Policies that grant legal ownership or some similar exclusion right over data face similar practical hurdles. And given the complexity of licensing, these policies may result in less data being accessible overall, negatively impacting innovation. Moreover, transaction costs are not spread evenly: Complex negotiations over use licenses disproportionally burden individuals and small start-ups, tilting the playing field even further toward large platforms.
But regulations mandating access to data, especially nonpersonal data, offer more promise. If cleverly designed, they can reduce transaction costs—no licenses need be negotiated—helping smaller firms gain access to data. If data holders can extract value only by using the data themselves, it motivates those who have it to use it, pushing more conventional firms to become data savvy. Such regulations advance data use—what’s currently lacking—rather than data collection.
Ideation and innovation
Innovation benefits as well. Multiple players can apply their ideas to data, so that ideation, not data hoarding, is rewarded. Data access mandates also adhere more closely to economic principles of value generation: The secret is often in data’s clever application, or use, rather than its collection. To employ an industrial-age metaphor, access mandates facilitate value extraction rather than possession of raw materials.

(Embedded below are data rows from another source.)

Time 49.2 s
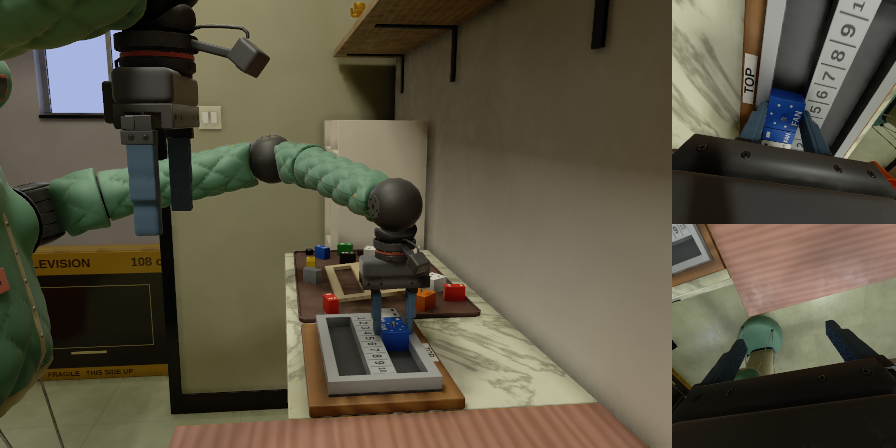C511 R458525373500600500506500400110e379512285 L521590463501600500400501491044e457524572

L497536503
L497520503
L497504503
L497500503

Data access mandates may sound novel, but they are not, as Thomas Ramge and I show in our 2022 book, Access Rules. Governments worldwide are already legally obligated to offer access to troves of data. The best example is the locational data made available by the GPS system, operated by the US military, and the EU’s Galileo system. The availability of costless yet accurate positional data has not only improved safety for airplanes, ships, and cars, it has yielded more efficient and sustainable logistics. It begot a multibillion-dollar industry.

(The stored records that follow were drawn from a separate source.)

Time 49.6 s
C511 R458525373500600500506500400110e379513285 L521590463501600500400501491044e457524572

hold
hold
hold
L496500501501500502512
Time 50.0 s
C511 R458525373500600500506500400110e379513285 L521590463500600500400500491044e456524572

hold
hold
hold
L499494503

Laws in many jurisdictions require companies to make certain data public, from financial results to emissions data. In the EU, large digital platforms must now share some data with smaller competitors. In the US, meanwhile, antitrust settlements have repeatedly required companies to let competitors access their data. Google had to do so just recently as part of an antitrust trial. But the most spectacular (and often overlooked) case stems from an antitrust settlement in the 1950s that required AT&T to let US firms use its transistor patents for free. Start-ups seized this opportunity, designing and crafting integrated circuits—essentially bootstrapping Silicon Valley and the digital age.
More generally, the very mechanism at the core of the patent system in most countries is based on free information access: Patent holders get exclusive use of their invention only for a limited time, and only if they share the details of their invention so that others can learn from it.

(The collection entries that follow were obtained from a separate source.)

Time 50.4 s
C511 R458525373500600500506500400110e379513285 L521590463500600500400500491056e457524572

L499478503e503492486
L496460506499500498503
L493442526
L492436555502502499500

The value data can generate by fueling innovation will only increase as the world transitions toward a comprehensive data economy. Unfortunately, this will also strengthen concentration dynamics that have spillover costs for the economy at large. Many policy interventions have been suggested. Data access mandates hold the most promise.
Opinions expressed in articles and other materials are those of the authors; they do not necessarily reflect IMF policy.